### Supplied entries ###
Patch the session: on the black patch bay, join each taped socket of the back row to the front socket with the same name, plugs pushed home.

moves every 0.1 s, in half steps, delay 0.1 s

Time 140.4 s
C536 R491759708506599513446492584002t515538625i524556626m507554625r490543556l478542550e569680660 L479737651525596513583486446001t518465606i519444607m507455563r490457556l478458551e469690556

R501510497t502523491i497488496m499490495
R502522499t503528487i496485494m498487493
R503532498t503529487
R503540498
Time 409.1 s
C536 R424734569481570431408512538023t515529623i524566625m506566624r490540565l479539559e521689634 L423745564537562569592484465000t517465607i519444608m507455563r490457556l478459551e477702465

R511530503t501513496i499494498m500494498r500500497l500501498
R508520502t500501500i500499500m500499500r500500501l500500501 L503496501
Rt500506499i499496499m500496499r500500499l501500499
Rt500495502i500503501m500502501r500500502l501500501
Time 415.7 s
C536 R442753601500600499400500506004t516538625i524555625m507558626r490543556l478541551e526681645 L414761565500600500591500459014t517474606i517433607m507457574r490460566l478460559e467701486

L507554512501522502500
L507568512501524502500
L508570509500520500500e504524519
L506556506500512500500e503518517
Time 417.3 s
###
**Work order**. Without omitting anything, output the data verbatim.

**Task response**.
Patch the session: on the black patch bay, join each taped socket of the back row to the front socket with the same name, plugs pushed home.

moves every 0.1 s, in half steps, delay 0.1 s

Time 140.4 s
C536 R491759708506599513446492584002t515538625i524556626m507554625r490543556l478542550e569680660 L479737651525596513583486446001t518465606i519444607m507455563r490457556l478458551e469690556

R501510497t502523491i497488496m499490495
R502522499t503528487i496485494m498487493
R503532498t503529487
R503540498
Time 409.1 s
C536 R424734569481570431408512538023t515529623i524566625m506566624r490540565l479539559e521689634 L423745564537562569592484465000t517465607i519444608m507455563r490457556l478459551e477702465

R511530503t501513496i499494498m500494498r500500497l500501498
R508520502t500501500i500499500m500499500r500500501l500500501 L503496501
Rt500506499i499496499m500496499r500500499l501500499
Rt500495502i500503501m500502501r500500502l501500501
Time 415.7 s
C536 R442753601500600499400500506004t516538625i524555625m507558626r490543556l478541551e526681645 L414761565500600500591500459014t517474606i517433607m507457574r490460566l478460559e467701486

L507554512501522502500
L507568512501524502500
L508570509500520500500e504524519
L506556506500512500500e503518517
Time 417.3 s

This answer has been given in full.